The unusual suspects: Rare disease in everyday medicine

Aisha Seedat is a graduate of De Montfort University in Leicester, having been diagnosed with Morquio Syndrome from birth has not stopped her from excelling in life. Aisha is an Ambassador for the MPS Society UK, and having a rare disease herself she is passionate about supporting children and young adults like her, especially their families. She is also a public speaker as she talks about her journey with having a rare disease and how she has got through life by overcoming the largest of hurdles.

Dr Denise Williams is a Consultant Clinical Geneticist and has worked in the West Midlands, based in Birmingham, for more than 20 years. Her interests include eye genetics and prenatal genetics, in which she has established regional services with mainstream clinicians. She is also the genetics lead for the national Alstrom, Bardet-Biedl and Wolfram syndrome rare disease services, which provide multi-disciplinary clinics for these patient groups supported by their patient organisations. She is passionate about health equity and has a long-standing interest in providing genetics services for ethnic minority populations.

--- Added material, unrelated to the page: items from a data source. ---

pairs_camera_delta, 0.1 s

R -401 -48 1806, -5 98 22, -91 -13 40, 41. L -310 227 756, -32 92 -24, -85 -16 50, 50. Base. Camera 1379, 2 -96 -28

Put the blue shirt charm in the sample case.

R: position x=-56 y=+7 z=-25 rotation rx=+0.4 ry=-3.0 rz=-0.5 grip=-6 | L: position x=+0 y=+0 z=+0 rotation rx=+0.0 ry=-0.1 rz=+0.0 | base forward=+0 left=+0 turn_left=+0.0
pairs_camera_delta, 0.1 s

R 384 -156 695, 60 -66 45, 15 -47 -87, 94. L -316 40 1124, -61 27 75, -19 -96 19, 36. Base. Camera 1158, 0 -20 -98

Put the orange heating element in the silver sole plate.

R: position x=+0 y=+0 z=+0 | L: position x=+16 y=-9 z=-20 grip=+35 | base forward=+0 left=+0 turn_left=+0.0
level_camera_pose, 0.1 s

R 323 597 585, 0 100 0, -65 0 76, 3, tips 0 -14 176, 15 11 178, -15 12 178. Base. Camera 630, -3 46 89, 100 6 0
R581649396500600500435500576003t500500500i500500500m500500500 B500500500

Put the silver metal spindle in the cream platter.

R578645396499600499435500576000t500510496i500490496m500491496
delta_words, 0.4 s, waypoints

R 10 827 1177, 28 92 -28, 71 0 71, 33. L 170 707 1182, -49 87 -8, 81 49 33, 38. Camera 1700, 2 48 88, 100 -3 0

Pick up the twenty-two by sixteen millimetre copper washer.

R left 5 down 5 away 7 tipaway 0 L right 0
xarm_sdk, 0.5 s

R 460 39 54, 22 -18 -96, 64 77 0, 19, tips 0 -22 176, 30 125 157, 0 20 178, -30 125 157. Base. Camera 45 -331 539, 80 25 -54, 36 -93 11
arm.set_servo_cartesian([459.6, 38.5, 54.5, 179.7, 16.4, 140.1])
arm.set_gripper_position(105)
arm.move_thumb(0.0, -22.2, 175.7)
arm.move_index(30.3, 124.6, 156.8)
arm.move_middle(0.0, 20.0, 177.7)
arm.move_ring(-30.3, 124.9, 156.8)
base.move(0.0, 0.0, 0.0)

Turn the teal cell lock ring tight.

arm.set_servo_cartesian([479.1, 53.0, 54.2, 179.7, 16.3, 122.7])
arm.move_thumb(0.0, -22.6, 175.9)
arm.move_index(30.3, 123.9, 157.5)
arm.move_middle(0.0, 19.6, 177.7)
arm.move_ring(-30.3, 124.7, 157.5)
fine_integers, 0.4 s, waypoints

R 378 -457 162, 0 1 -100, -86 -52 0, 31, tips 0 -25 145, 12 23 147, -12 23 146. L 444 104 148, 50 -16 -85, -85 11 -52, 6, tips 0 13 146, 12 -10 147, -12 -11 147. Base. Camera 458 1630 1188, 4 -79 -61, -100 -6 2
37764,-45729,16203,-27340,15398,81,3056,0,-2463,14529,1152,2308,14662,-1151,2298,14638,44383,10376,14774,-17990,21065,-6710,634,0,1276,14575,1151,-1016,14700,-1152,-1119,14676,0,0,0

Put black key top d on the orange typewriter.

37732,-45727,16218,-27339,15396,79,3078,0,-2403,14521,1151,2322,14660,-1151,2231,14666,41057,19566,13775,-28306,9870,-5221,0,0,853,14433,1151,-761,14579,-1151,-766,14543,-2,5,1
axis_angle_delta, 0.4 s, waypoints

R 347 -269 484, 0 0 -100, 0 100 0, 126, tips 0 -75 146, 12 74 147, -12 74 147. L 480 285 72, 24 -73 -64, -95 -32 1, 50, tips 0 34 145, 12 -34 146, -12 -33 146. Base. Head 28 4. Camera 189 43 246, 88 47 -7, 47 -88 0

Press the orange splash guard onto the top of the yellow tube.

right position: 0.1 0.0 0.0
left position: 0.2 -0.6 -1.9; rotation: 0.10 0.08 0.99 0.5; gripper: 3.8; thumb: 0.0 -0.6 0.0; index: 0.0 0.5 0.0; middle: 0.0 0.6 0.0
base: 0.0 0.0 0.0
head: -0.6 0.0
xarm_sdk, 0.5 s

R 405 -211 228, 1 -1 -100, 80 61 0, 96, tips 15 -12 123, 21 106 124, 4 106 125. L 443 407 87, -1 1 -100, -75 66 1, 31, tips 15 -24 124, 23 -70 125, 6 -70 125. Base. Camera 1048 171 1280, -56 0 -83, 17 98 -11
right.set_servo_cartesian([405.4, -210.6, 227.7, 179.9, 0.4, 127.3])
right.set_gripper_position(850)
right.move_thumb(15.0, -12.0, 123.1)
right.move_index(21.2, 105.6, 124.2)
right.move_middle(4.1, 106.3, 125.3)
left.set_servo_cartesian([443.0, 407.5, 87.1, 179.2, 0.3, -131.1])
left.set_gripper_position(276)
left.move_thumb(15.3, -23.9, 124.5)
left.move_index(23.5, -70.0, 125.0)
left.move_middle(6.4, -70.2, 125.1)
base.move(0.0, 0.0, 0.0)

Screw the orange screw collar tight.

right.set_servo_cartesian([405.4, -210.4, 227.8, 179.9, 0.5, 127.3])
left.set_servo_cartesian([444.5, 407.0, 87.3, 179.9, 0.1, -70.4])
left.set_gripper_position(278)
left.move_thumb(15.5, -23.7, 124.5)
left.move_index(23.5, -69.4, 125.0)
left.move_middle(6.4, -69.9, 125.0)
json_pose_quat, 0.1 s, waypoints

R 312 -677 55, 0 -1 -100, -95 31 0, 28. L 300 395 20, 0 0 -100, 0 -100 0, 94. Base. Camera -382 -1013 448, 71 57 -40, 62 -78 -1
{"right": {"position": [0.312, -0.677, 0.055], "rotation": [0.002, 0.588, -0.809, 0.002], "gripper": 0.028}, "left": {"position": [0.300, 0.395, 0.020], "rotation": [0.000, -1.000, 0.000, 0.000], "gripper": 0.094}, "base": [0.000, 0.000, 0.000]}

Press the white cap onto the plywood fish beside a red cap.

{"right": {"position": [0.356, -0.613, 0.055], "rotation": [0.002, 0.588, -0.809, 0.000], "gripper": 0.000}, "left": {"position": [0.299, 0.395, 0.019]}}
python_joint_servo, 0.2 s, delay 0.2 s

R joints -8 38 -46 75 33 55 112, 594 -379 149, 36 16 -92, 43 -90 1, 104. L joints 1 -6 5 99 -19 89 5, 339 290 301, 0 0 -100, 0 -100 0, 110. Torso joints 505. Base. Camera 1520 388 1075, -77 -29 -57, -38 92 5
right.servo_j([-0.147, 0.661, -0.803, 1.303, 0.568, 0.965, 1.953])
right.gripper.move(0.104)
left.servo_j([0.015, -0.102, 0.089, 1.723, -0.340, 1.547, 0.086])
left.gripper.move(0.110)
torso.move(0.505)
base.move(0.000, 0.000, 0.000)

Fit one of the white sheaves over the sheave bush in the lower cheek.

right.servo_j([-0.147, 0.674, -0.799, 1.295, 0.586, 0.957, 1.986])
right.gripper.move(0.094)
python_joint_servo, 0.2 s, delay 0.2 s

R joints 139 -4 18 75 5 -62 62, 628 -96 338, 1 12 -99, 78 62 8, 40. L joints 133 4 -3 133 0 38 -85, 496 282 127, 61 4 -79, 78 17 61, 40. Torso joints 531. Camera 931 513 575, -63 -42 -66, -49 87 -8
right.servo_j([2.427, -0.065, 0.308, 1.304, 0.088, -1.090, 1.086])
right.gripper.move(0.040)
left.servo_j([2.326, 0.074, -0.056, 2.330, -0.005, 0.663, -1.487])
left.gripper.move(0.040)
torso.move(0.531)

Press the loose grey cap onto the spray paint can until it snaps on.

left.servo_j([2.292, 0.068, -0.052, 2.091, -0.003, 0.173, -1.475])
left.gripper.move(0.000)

Dr Sondra Butterworth began her professional career nursing. She then moved into education, psychology, and finally research. These skills, combined with the learning from her PhD studies, led her to become the founder of RareQoL. This is a social enterprise based in north Wales. RareQoL has areas of work include:

1. Rare Community Network: aimed at rare advocates.
2. EDIRA: Equality Diversity and Inclusive Research Association.
3. Wellbeing activities with funding from the National Lottery to develop a bilingual wellbeing newsletter.
4. RareQoL Learning: developing a range of learning resources. RareQoL will be supporting university student to gain work experience with their Rare Community Network.

Narrative-based medicine and intersectionality.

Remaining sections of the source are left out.